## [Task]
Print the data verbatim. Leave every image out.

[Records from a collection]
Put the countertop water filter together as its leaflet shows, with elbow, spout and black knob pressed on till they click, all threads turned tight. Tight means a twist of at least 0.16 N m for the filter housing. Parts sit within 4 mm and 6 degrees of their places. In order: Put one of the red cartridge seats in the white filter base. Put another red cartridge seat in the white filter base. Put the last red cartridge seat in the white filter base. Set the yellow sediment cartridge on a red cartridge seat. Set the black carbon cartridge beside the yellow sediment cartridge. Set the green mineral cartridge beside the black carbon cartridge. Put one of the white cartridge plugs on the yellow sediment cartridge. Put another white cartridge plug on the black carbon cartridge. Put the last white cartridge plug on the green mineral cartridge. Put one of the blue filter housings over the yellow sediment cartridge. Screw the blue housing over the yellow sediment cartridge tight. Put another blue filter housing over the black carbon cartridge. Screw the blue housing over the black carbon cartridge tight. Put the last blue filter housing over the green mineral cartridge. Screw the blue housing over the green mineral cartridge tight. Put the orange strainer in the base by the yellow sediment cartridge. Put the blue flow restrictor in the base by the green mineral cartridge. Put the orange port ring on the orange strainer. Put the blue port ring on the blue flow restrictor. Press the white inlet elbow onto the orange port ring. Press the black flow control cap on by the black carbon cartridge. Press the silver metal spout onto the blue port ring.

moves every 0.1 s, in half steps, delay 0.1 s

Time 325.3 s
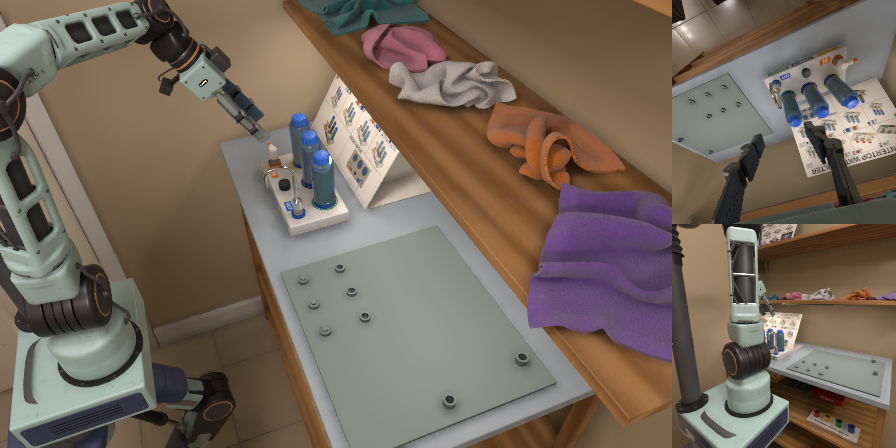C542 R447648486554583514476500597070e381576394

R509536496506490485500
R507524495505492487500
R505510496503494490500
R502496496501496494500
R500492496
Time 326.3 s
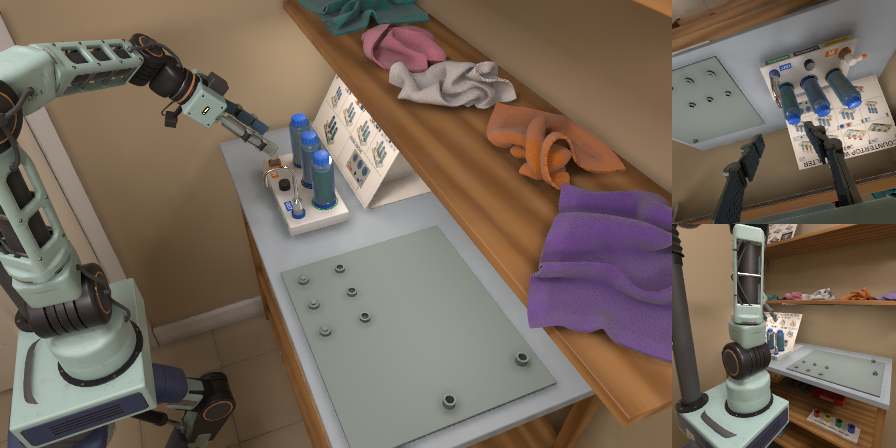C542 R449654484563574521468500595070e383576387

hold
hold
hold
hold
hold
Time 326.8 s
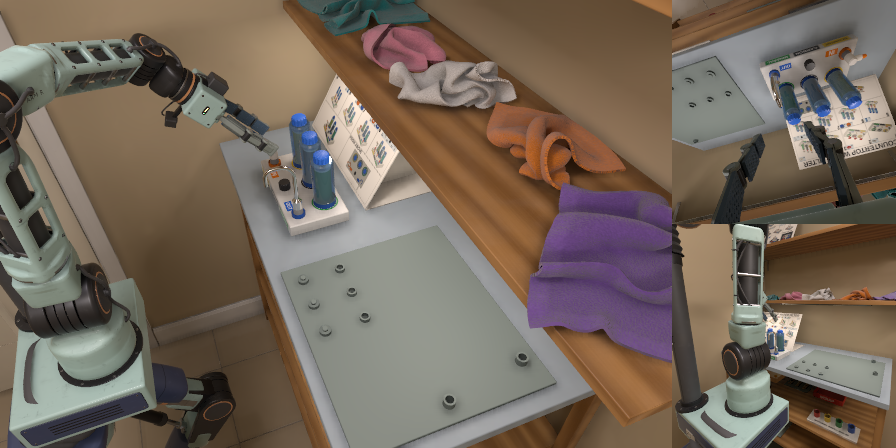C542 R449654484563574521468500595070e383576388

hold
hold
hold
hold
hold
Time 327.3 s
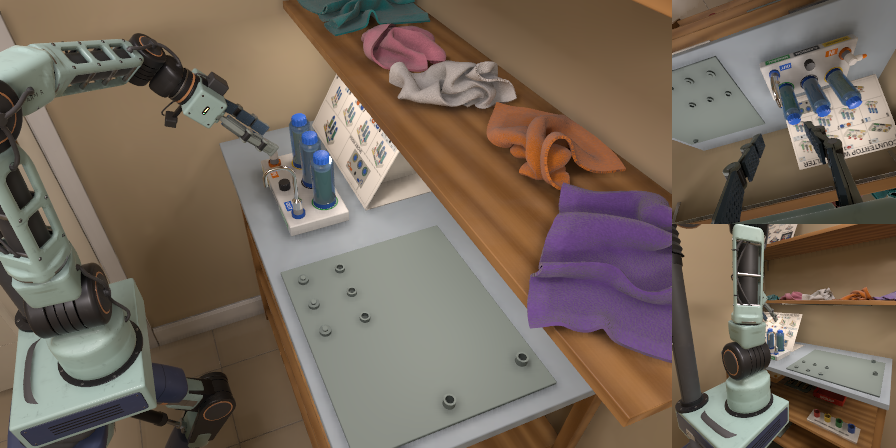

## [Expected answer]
Put the countertop water filter together as its leaflet shows, with elbow, spout and black knob pressed on till they click, all threads turned tight. Tight means a twist of at least 0.16 N m for the filter housing. Parts sit within 4 mm and 6 degrees of their places. In order: Put one of the red cartridge seats in the white filter base. Put another red cartridge seat in the white filter base. Put the last red cartridge seat in the white filter base. Set the yellow sediment cartridge on a red cartridge seat. Set the black carbon cartridge beside the yellow sediment cartridge. Set the green mineral cartridge beside the black carbon cartridge. Put one of the white cartridge plugs on the yellow sediment cartridge. Put another white cartridge plug on the black carbon cartridge. Put the last white cartridge plug on the green mineral cartridge. Put one of the blue filter housings over the yellow sediment cartridge. Screw the blue housing over the yellow sediment cartridge tight. Put another blue filter housing over the black carbon cartridge. Screw the blue housing over the black carbon cartridge tight. Put the last blue filter housing over the green mineral cartridge. Screw the blue housing over the green mineral cartridge tight. Put the orange strainer in the base by the yellow sediment cartridge. Put the blue flow restrictor in the base by the green mineral cartridge. Put the orange port ring on the orange strainer. Put the blue port ring on the blue flow restrictor. Press the white inlet elbow onto the orange port ring. Press the black flow control cap on by the black carbon cartridge. Press the silver metal spout onto the blue port ring.

moves every 0.1 s, in half steps, delay 0.1 s

Time 325.3 s
C542 R447648486554583514476500597070e381576394

R509536496506490485500
R507524495505492487500
R505510496503494490500
R502496496501496494500
R500492496
Time 326.3 s
C542 R449654484563574521468500595070e383576387

hold
hold
hold
hold
hold
Time 326.8 s
C542 R449654484563574521468500595070e383576388

hold
hold
hold
hold
hold
Time 327.3 s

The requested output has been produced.